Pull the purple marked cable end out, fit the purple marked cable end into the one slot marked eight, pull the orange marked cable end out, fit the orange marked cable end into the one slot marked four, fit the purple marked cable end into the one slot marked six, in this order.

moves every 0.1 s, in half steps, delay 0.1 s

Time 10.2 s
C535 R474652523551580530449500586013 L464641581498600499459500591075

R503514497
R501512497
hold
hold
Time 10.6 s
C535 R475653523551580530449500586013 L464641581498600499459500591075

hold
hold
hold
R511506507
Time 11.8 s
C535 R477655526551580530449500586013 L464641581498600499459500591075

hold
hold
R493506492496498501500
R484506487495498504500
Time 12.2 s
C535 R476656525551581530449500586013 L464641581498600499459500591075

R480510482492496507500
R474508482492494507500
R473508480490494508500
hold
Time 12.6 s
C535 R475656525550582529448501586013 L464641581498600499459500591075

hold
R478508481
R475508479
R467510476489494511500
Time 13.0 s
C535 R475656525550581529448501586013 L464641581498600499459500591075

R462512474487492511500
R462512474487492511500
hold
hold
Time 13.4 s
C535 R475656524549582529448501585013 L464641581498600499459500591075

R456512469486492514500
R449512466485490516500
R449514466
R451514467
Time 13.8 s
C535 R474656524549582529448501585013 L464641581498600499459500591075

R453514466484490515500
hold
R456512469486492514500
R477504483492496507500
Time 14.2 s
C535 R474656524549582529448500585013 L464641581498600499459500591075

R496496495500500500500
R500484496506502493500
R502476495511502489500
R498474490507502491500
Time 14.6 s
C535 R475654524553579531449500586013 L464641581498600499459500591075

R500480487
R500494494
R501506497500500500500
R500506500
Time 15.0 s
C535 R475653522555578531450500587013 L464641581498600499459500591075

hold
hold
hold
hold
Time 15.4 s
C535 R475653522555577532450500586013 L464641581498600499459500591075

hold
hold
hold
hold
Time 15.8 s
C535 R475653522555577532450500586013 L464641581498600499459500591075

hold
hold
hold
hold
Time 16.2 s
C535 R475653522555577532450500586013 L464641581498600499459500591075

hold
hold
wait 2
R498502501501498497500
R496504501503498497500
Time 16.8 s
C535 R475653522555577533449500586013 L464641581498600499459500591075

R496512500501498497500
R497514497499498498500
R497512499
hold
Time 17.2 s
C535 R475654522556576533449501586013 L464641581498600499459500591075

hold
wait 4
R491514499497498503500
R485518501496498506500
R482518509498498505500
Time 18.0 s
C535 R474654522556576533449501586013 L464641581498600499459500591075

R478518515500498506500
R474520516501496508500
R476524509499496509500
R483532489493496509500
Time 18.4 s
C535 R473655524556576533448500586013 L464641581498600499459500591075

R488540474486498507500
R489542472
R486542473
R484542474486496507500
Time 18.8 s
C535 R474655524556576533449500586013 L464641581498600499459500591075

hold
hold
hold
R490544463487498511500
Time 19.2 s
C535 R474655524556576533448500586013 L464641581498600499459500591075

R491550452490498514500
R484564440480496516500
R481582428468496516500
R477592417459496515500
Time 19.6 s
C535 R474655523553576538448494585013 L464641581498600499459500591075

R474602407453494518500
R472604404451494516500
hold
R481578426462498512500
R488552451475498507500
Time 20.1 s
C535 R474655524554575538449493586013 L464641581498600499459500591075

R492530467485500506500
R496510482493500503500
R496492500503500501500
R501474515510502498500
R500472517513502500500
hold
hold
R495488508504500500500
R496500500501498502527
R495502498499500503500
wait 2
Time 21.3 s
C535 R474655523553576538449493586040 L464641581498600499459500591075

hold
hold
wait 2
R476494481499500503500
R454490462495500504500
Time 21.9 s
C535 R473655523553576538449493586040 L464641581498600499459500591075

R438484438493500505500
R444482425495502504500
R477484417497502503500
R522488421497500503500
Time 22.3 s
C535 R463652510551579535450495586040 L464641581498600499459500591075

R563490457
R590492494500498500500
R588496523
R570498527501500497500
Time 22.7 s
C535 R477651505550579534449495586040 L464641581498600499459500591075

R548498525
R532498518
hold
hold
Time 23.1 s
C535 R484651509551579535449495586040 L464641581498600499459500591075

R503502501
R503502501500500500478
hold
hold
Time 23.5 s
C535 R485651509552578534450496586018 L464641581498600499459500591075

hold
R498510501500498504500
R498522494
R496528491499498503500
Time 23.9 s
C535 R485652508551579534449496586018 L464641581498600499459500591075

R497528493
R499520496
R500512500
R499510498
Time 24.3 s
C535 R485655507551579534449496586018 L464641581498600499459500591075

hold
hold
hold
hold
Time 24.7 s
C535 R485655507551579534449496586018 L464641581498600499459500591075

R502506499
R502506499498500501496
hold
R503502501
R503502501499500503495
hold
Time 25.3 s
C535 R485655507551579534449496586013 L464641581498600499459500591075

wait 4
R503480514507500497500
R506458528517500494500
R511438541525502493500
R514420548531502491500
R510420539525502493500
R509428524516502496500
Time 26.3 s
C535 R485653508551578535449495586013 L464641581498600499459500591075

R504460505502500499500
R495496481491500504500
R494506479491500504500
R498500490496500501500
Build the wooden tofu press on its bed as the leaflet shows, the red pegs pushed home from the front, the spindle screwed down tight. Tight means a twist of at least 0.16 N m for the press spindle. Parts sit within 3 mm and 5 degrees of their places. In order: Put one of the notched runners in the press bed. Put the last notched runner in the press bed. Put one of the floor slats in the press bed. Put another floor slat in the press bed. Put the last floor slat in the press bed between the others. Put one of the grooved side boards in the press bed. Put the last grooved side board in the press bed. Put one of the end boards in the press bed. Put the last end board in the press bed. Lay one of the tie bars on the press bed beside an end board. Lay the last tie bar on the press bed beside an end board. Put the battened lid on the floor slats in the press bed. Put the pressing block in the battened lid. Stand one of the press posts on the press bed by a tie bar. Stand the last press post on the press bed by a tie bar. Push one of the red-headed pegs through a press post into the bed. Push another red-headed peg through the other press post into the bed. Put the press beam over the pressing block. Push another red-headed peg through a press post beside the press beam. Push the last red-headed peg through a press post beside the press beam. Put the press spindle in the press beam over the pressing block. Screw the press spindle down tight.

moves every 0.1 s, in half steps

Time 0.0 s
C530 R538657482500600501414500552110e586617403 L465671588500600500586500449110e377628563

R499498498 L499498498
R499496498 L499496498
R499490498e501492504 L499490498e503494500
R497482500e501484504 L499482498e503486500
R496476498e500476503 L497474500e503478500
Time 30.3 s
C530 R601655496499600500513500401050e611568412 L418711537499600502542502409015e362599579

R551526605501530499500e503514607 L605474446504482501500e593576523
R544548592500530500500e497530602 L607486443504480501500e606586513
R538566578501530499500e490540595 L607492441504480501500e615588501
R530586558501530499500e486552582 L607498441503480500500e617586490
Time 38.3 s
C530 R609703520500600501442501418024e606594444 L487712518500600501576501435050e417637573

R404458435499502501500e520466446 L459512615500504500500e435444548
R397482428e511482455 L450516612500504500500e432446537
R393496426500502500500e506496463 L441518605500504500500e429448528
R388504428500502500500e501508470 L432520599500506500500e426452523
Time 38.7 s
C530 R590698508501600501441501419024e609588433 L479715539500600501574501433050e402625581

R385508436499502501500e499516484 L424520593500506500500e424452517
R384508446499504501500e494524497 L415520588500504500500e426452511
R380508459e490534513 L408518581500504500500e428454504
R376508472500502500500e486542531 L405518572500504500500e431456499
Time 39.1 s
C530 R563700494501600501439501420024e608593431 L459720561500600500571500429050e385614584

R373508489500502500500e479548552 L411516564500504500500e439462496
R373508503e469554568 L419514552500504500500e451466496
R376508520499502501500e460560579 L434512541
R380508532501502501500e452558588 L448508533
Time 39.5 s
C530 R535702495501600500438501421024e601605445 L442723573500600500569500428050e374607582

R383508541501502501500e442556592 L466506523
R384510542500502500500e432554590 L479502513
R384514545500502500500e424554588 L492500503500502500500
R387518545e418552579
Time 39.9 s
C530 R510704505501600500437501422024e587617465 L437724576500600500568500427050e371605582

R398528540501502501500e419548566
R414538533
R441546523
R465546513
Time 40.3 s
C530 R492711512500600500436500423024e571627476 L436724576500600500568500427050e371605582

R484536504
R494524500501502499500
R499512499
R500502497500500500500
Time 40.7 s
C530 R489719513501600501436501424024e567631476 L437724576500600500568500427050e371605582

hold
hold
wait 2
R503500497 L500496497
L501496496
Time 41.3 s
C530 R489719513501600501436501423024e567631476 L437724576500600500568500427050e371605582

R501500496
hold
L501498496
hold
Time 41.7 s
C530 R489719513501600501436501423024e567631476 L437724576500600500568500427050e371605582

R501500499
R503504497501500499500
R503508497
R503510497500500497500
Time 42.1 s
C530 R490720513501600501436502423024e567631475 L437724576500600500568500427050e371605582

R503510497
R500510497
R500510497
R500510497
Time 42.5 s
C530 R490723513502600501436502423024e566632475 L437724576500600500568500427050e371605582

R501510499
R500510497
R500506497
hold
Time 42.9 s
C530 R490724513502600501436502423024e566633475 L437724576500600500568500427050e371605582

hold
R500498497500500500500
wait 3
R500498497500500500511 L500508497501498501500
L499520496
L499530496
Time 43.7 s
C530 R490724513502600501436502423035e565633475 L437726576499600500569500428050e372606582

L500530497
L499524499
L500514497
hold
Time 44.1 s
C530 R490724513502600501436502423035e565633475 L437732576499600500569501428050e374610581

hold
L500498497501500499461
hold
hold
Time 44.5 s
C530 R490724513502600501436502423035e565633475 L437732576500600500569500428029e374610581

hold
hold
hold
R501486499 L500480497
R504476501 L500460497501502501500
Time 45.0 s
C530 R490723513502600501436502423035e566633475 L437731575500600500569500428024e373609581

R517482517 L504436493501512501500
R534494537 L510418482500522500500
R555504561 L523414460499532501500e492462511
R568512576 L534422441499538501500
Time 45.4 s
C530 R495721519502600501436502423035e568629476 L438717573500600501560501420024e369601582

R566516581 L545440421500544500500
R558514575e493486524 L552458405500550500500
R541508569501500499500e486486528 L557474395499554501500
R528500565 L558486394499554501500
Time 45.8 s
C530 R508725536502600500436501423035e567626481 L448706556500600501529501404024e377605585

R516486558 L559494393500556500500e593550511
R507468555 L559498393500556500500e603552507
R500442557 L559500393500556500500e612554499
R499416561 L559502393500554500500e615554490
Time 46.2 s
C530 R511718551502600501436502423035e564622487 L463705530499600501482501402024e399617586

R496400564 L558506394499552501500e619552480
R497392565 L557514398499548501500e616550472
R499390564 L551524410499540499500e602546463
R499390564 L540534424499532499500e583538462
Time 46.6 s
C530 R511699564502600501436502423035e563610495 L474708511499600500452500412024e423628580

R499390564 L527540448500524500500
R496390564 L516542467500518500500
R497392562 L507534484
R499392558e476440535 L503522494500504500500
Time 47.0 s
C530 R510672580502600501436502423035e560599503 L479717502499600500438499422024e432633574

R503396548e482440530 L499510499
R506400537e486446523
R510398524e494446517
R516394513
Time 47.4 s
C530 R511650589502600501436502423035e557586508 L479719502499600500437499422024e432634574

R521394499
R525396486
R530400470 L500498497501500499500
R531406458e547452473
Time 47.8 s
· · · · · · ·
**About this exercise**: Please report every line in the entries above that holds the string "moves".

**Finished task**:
moves every 0.1 s, in half steps, delay 0.1 s
moves every 0.1 s, in half steps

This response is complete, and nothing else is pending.